Visiting Greg and Pauline Moffatt at Kuku shows how creative passion can blur the lines between home and workshop.
A knock at the door of the old homestead north of Ōtaki – built originally by Pauline’s grandparents early last century – goes unanswered. A phone call draws Pauline out of what can only be described as a huge shed near the house. She’s as welcoming as a grandmother looking to treat her mokopuna with home-baked scones.
Greg is inside, casually dressed as one would expect from a retired farmer and police officer.
“Welcome to our other home,” he says with a smile.
![](http://cdn.fld.nz/uploads/sites/otakitoday/files/Articles/2024/September_2024/Moffatt_Otaki_Today_August_2024.jpg)
Greg and Pauline Moffatt in their “museum’ at Kuku. Photo Ōtaki Today
In explanation, he says it’s where the couple spend most of their time. Even mid-morning, with the chill of late winter still hovering, it’s cosy inside, aided by the blaze of a woodburner near a cloth-covered snooker table that doubles as a dining table.
Perhaps expecting to see a look of wonder at the sheer scale of their work space, Pauline suggests this is Greg’s kind of man cave.
“Man cavern, more like,” he says.
They also call it their museum, and it’s clear how it could be described that way.

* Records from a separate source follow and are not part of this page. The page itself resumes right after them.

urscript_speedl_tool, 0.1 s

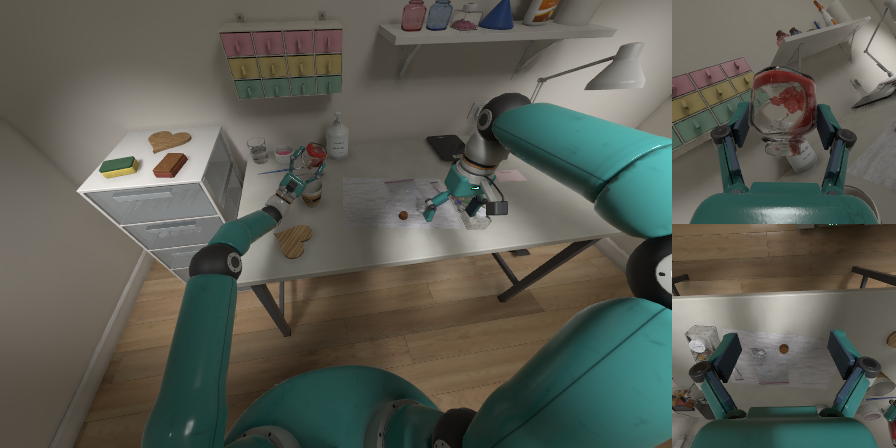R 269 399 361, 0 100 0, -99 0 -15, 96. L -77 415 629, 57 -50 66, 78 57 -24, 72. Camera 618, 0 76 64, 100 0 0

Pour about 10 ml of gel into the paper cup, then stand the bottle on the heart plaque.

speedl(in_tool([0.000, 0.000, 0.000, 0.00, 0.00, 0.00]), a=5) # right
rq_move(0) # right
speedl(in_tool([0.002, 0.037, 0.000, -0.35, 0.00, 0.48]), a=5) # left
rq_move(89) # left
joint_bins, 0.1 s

It’s packed full of old – and useful – stuff, from old gramophones, typewriters and cameras to chainsaws and agricultural implements.
Some might call it cluttered, but it’s their space and that’s just the way they like it. It’s homely and personal, and conducive to the creative energy that has led to KukuCreative, the couple’s art business.
It’s based around the work Greg has been doing for many years while he was also working for the police. That 50-year career included as a beat cop, a jailer, a firearms vetter and mountain safety training officer.
Now retired, he can concentrate full-time on an eclectic range of art forms. He’s best known for his bone carvings, but there’s plenty else besides that comes from many skills and inspirations.
A 3-metre-high, dual-wheeled windmill along the Moffatt fenceline testifies to his aptitude in metalwork. A dragon in the workshop, made for a mokopuna’s birthday, is made of plywood.
Inspiration for Greg is spontaneous, never forced.
“When I’m starting to work on a bone carving, I don’t usually have any particular design in mind,” he say. “I’ll just hold it, and let that touch get me going. It all flows from there.”
Greg is deeply aware of his heritage, including whakapapa to Ngāti Huia, Ngāti Kikopiri and Scotland. Hence his designs have strong Indigenous and Celtic influences.
They feature in his sculptures, healing stones, pendants, earrings, walking staffs, hanging stones and conceptual objects. They reflect Taiao, the natural world – a space within which he is at ease.
It’s also a concept Pauline embraces. As Ngāti Tūkorehe, Pauline (nee Rowland) is strongly rooted in the whenua on which the Moffatts have their 10-acre block. Living in her grandparents’ house reminds her every day of those who came before her. It has also inspired her to delve deeper into the healing power of rongoā – traditional Māori medicine.
She’s in the last stages of a diploma in Māori medicine with Te Wānanga o Aotearoa, and enjoying being part of a revival of Indigenous healing.
“For probably two generations, the art of rongoā was lost,” Pauline says. “It was legislated out of people’s lives with the Tohunga Suppression Act, so there were very few people who kept using it.”
The 1907 act was intended to stop people using traditional Māori healing practices because it was considered to have a supernatural or spiritual element that didn’t align with the time’s Christian ideology.
Greg’s link to Scottish ancestry goes back five generations to when Henry Moffatt landed unexpectedly on New Zealand shores.
Henry and his family were on the City of Auckland when it was blown off course and wrecked on Ōtaki Beach in 1878. Whether they went on to Napier, their intended destination, is not clear, but they soon settled in Ōtaki and began a long line of Moffatts, a family well known in the district.
Greg’s parents, Ray and Joan, raised their family in Ōtaki and up Ōtaki Gorge, where Greg retains a large block of land he has happily allowed to regenerate into a native bush paradise.
A piece of marketing material Pauline provides sums up Greg’s art:
“Greg draws his inspiration and creativity from his life experiences – a farming background, inventive genius, engineering, social services and whānau relationships. His awareness of perspective, balance and insight into hauora/well-being for the whenua, animals, tangata/humans and the natural world is reflected within his artwork, which he sensitively encapsulates into aesthetic designs.
“Greg’s artworks are ‘genuine’. He intuitively develops authentic taonga that is indicative of the ‘number 8 wire phenomena’, provoking tantalising observations of our bygone era.”